Browser Automation¶
Kreuzcrawl includes a headless Chrome/Chromium integration for rendering JavaScript-heavy pages.
The browser subsystem is feature-gated behind browser and uses the Chrome DevTools Protocol (CDP)
via the chromiumoxide crate.
Browser modes¶
The BrowserMode enum controls when the headless browser is used instead of a plain HTTP fetch.
| Mode | Behaviour |
|---|---|
Auto (default) |
Kreuzcrawl first tries an HTTP fetch. If the response looks like it needs JS rendering (e.g. WAF challenge page), it automatically falls back to the browser. |
Always |
Every request goes through the headless browser. Useful for single-page applications or sites that rely entirely on client-side rendering. |
Never |
The browser is never launched. Only plain HTTP fetches are performed. |
Set the mode in CrawlConfig:
use kreuzcrawl::{CrawlConfig, BrowserMode};
let config = CrawlConfig {
browser: kreuzcrawl::BrowserConfig {
mode: BrowserMode::Always,
..Default::default()
},
..Default::default()
};
Browser pooling¶
A single Chrome instance is kept alive across requests; tabs are handed out lazily, the pool auto-recovers if Chrome crashes, and concurrent tabs are bounded by CrawlConfig::max_concurrent. No additional configuration is required.
Connecting to an external browser¶
Point the engine at an already-running Chrome via its CDP WebSocket endpoint instead of launching one locally:
use kreuzcrawl::{BrowserConfig, CrawlConfig};
let config = CrawlConfig {
browser: BrowserConfig {
endpoint: Some("ws://127.0.0.1:9222/devtools/browser/...".into()),
..Default::default()
},
..Default::default()
};
This is the recommended pattern when running Chrome in a sidecar container or a remote debugging session.
Browser profiles¶
Persistent browser profiles retain cookies, localStorage, and other browser state across crawl sessions. Configure them through CrawlConfig::browser_profile (named profile to attach) and CrawlConfig::save_browser_profile (persist changes on exit):
use kreuzcrawl::CrawlConfig;
let config = CrawlConfig {
browser_profile: Some("my-session".into()),
save_browser_profile: true,
..Default::default()
};
Profile names are validated against path-traversal — only ASCII alphanumerics, hyphens, underscores, and dots are allowed (max 255 characters). Profiles are stored under <data_dir>/kreuzcrawl/profiles/<name> and, on Unix, are created with mode 0o700.
WAF detection¶
Kreuzcrawl detects when a response is blocked by a Web Application Firewall and returns a
CrawlError::WafBlocked error with the identified vendor. Detection runs on both HTTP
responses and browser-rendered pages.
Detected vendors:
| Vendor | Detection signal |
|---|---|
| Cloudflare | Server: cloudflare, cf-browser-verification, cf-chl- body markers |
| Akamai | Server: AkamaiGHost |
| Imperva (Incapsula) | incapsula, _incap_ses_ body markers |
| DataDome | datadome body marker, x-datadome header |
| PerimeterX | perimeterx, px-captcha body markers, x-px-* headers |
| Sucuri | sucuri body marker, x-sucuri-id header |
| F5 BIG-IP | Server: big-ip |
| AWS WAF | awselb, x-amzn-waf body markers, x-amzn-waf-action header |
In Auto browser mode, a WAF challenge triggers an automatic browser fallback so that
JavaScript challenges can be solved client-side.
Wait strategies¶
After the browser navigates to a URL, it needs to wait for the page to finish rendering.

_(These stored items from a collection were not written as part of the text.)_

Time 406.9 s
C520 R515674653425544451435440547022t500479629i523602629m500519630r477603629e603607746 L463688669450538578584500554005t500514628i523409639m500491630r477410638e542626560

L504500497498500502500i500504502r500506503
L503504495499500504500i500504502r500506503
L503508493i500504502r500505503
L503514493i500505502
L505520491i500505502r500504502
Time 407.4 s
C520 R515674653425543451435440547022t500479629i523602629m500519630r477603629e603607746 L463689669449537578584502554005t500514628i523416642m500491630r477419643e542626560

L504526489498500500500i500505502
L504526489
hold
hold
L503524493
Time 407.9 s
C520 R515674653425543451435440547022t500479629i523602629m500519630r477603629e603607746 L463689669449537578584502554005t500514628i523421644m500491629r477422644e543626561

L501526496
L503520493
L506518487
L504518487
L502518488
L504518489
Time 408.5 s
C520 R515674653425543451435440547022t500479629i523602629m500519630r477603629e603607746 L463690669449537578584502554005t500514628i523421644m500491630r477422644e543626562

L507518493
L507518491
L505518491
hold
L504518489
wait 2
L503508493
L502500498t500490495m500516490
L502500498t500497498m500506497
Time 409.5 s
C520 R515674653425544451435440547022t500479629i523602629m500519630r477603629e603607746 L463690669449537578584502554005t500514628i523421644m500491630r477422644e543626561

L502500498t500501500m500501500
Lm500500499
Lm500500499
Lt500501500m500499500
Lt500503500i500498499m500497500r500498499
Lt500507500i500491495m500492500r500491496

The BrowserWait enum controls this behaviour.
| Strategy | Behaviour | Default wait |
|---|---|---|
NetworkIdle (default) |
Waits for a 500 ms settle period after initial page load, giving client-side JS time to execute. | 500 ms |
Selector |
Waits until a specific CSS selector appears in the DOM. Falls back to 500 ms if no wait_selector is configured. |
Varies |
Fixed |
Waits a fixed 2-second duration after navigation completes. | 2 s |
Configure in BrowserConfig:
use kreuzcrawl::{BrowserConfig, BrowserWait};
let browser = BrowserConfig {
wait: BrowserWait::Selector,
wait_selector: Some("#main-content".into()),
extra_wait: Some(std::time::Duration::from_millis(200)),
timeout: std::time::Duration::from_secs(30),
..Default::default()
};
The extra_wait field adds additional sleep time after the wait condition is met.

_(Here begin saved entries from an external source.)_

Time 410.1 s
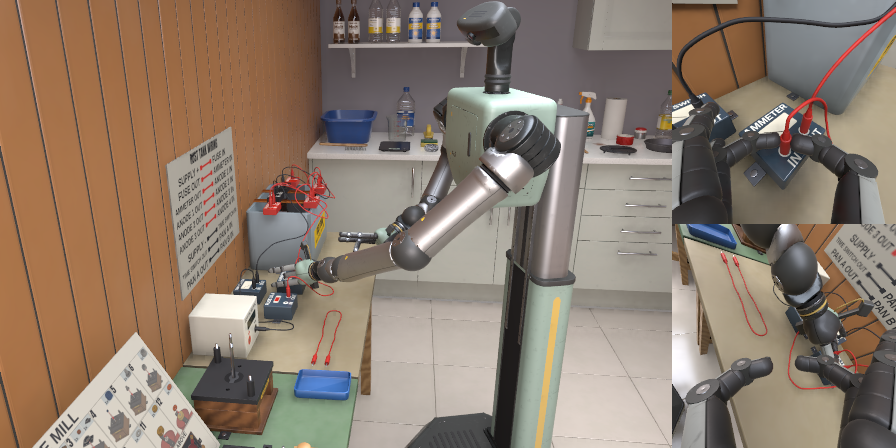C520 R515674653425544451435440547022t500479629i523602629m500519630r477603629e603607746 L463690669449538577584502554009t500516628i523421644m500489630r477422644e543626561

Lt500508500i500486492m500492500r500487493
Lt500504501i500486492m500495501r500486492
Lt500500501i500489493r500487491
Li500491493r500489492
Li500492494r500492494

The timeout field is the hard cap on the entire navigation-plus-wait cycle; if exceeded,
CrawlError::BrowserTimeout is returned.
Choosing a strategy
Use NetworkIdle for most sites. Switch to Selector when you know the exact element
that signals the page is ready (e.g. a data table or main content div). Use Fixed
only as a last resort for unpredictable sites.